Östrogen kann das Sterberisikobei Covid-19 reduzieren
Frankfurter Rundschau
Männer erkranken häufiger schwer, wenn sie sich infiziert haben. Forschende aus Schweden untersuchen den Einfluss des weiblichen Sexualhormons.
Schon früh in der Pandemie zeichnete sich ab, dass Männer häufiger als Frauen schwer an Covid-19 erkranken und auch häufiger daran sterben. In China waren laut einer Studie rund 70 Prozent der Coronatoten Männer, in Europa liegt ihr Anteil bei etwa 60 Prozent. Bei Sars-1 und Mers, die ebenfalls von Coronaviren verursacht werden, verhielt es sich ähnlich. Studien belegen, dass Männer bei Infekten verschiedenster Art oft heftiger erkranken, etwa auch bei Erkältungen. „Männerschnupfen“ hat also nicht nur etwas mit Wehleidigkeit zu tun.
Es liegt nahe, dass die Ungleichverteilung zwischen den Geschlechtern mit hormonellen Einflüssen zu tun haben könnte. Untersuchungen zur Rolle des männlichen Geschlechtshormons Testosteron indes lieferten widersprüchliche Ergebnisse. So zeigte eine Studie der Universitätsklinik San Raffaele in Mailand, dass bei Patienten mit niedrigem Testosteronspiegel die Wahrscheinlichkeit, an Covid-19 zu sterben, um das Sechsfache erhöht war. Eine Studie der Universität Padua wiederum konstatierte ein geringeres Erkrankungsrisiko für Patienten, die gegen Prostatakrebs mit Medikamenten behandelt wurden, die Testosteron hemmen.

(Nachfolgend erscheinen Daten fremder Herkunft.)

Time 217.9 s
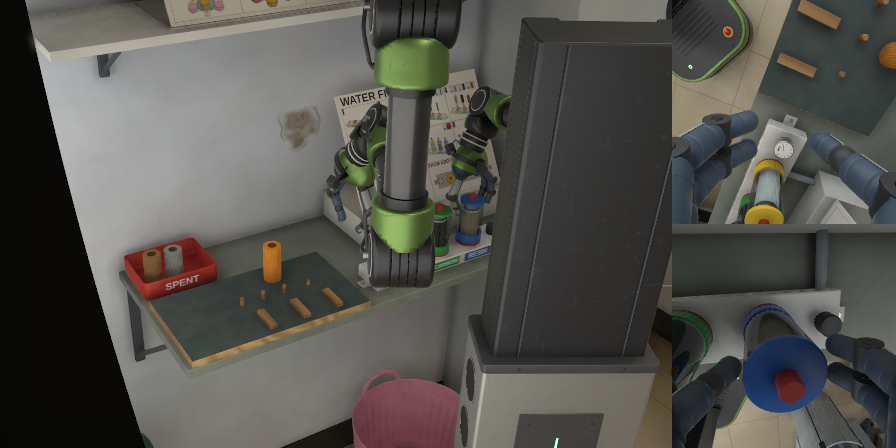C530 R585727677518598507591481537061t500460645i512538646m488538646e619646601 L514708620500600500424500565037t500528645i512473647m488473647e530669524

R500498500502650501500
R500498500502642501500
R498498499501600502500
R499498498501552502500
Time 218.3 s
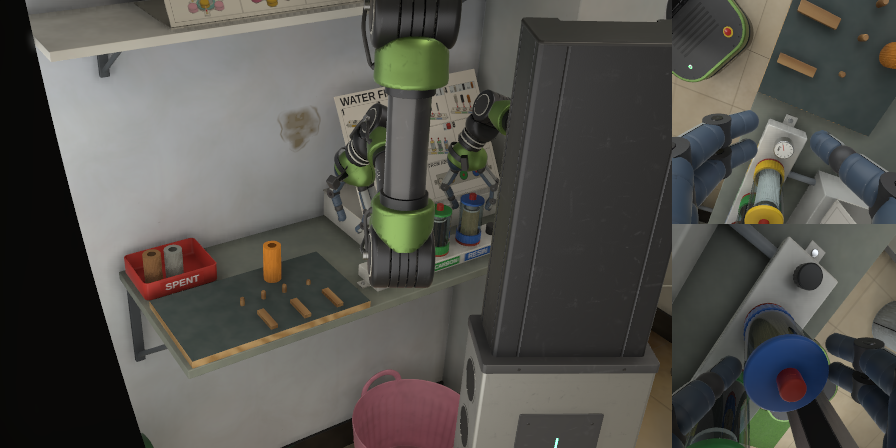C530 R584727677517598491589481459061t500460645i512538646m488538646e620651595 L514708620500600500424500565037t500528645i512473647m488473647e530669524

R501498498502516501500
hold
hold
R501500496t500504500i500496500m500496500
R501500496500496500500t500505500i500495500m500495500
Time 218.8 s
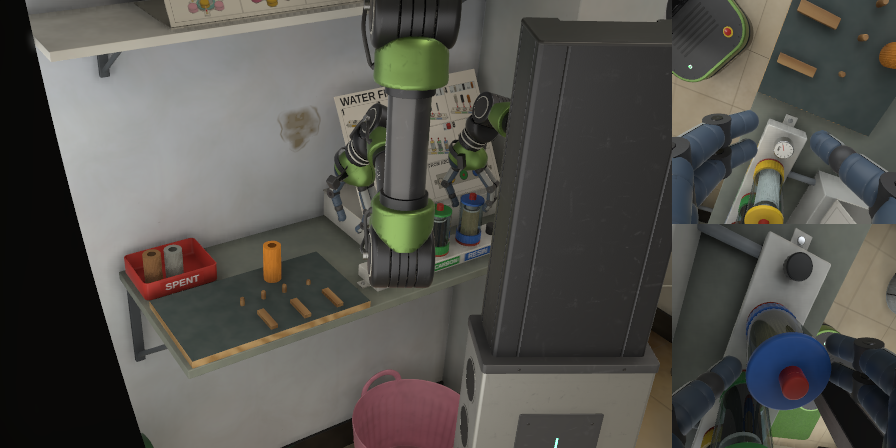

Forschende der Universität Umeå (Schweden) haben das weibliche Sexualhormon Östrogen in den Fokus genommen – und kamen zu dem Ergebnis, dass es vermutlich einen gewissen Schutz vor schweren Verläufen und Tod durch Covid-19 bietet. Östrogen soll demnach das Risiko, an einer Infektion mit Sars-CoV-2 zu sterben, um 50 Prozent verringern. Die auf landesweiten Daten basierende Studie wurde online auf dem Portal BMJ open veröffentlicht.
Auch wenn die Arbeit eine Erklärung dafür liefern könnte, warum Männer häufiger an Covid sterben, so waren diese doch gar nicht Bestandteil der Studie. Eingeflossen sind die Daten von 14 685 Frauen im Alter zwischen 50 und 80 Jahren, von denen 17,3 Prozent eine Hormonersatztherapie mit Östrogen gegen Wechseljahrsbeschwerden bekamen. 1,3 Prozent hatten einen verringerten Östrogenspiegel aufgrund einer Hormonbehandlung gegen Brustkrebs. Der Rest nahm überhaupt keine Hormonpräparate ein.
Es zeigte sich, dass das Risiko an Covid zu sterben, in der Gruppe, die Östrogenpräparate einnahm, weniger als halb so groß war wie bei den Frauen ohne Hormonbehandlung. Das höchste Risiko bestand in der Gruppe, die eine Anti-Östrogentherapie erhielt. Wie es in einer Mitteilung der Universität Umeå heißt, sei der kausale Zusammenhang mit den verringerten Östrogenwerten jedoch nicht sicher, da diese Frauen im Schnitt älter waren und zudem auch wegen Krebs behandelt wurden – beides Faktoren, die das Risiko eines schweren Verlaufs von Covid-19 erhöhen. Es sei wichtig, dass diese Frauen ihre Medikamente weiterhin einnehmen, um das Risiko eines erneuten Auftretens von Krebs zu verringern, wird Studienleiterin Malin Lund in der Mitteilung zitiert.